13.06.2024 - 14:15 | Son Güncellenme:
Soya sütü kestirilerek yapılan ve bir çeşit peynir olan tofu da yüksek besleyici gıdalar arasında. Yine Asya mutfağında yoğun olarak kullanılan tofu kızartılarak, pişirilerek ya da haşlanarak tüketiliyor. Yukarda saydığımız izoflavonların yanı sıra protein kaynağı açısından zengin olan tofu vücudun protein sentezlemesi için ihtiyaç duyduğu tüm amino asitleri içeriyor. Kalsiyum, demir, manganez, selenyum, fosfor, magnezyum, çinko ve bakır kaynağı olan tofu kemiklerin güçlenmesi ve vücudun zinde kalması için de oldukça faydalı.

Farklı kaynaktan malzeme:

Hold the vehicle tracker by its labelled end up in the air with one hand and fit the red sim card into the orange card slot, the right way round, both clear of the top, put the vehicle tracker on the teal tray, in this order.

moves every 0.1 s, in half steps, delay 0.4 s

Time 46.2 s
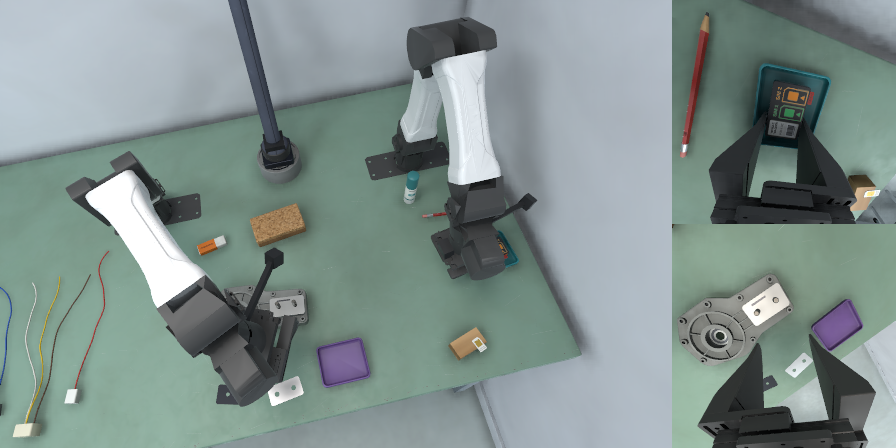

Taze baklagiller özellikle soya fasulyesi Asya mutfağında yüzyıllardır kullanılsa da, batıda kullanımı çok eskilere dayanmıyor. Bu bitkisel gıdada yüksek oranda izoflavon bulunuyor. İzoflavonların anti-inflamatuar, antioksidan, anti-kanser ve antimikrobiyal özellikleri olduğunu biliniyor. Bu gıda vücudun iltihaplı rahatsızlıklara direncini artırırken hücresel yaşlanmayı yavaşlatıyor ve mikroplarla mücadelesini destekliyor. Ayrıca bazı kanser türlerine karşı koruyucu özelliği olduğunu da faydaları arasında.
İçerdiği yüksek oranda beta-karoten sebebiyle tavsiye edilen bir diğer besin kaynağı havuç. Vücut kendi kendine A vitamini üretemiyor fakat beta-karoteni A vitaminine çevirebiliyor. A vitamini bağışıklık, görme, üreme sistemleri ve hücreler arası iletişimde önemli rol oynuyor. Beta-karoten vücut hücrelerini koruyarak yaşlanmayı geciktirici etkisi de bulunuyor. Havuçta bulunan falkarinolün kansere karşı iyi geldiği yönünde bazı araştırmalar da mevcut.
Brokoli, Brüksel lahanası, karnabahar, turp ve karalahana gibi bitkilerde bulunan vitaminler C,E,K, folat olarak sıralanıyor. Mineraller ise potasyum, kalsiyum ve selenyum. Ek olarak karetenoidler, lutein, beta-karoten ve zeaksantin açısından oldukça zengin olan turp ve lahana, içerdikleri glukozinolatlar sayesinde stresi dengelemede ve iltihaplı rahatsızlıklarla mücadelede vücudu destekliyor. Bazı çalışmalar karalahana ve kıvırcık lahananın yaşa bağlı bilinç kayıplarını yavaşlattığını ortaya koyuyor. Son olarak bu bitkilerde bulunan yüksek orandaki lifler vücudun şeker seviyesini dengelemede önemli rol oynuyor.
Bazı çalışmalar kırmızı et ve kümes hayvanları tüketiminin uzun vadede sağlığa zararlı olabileceğini gösteriyor. Protein kaynağı olarak bu gıdalara iyi bir alternatif olarak balık, özellikle somon tüketilebilir. Somonda yoğun proteinin yanı sıra göz sağlığı için önemli olan omega-3 yağ asidi de bulunuyor. Omega-3'ün beyine de iyi geldiği bilinirken bazı çalışmalar da zihni yaşlanmayı geciktirdiğini ortaya koyuyor. Somonda bulunan selenyum, tiroid bezini destekleyerek vücudun hormonal dengesi ve metabolik aktivitesine katkıda bulunuyor.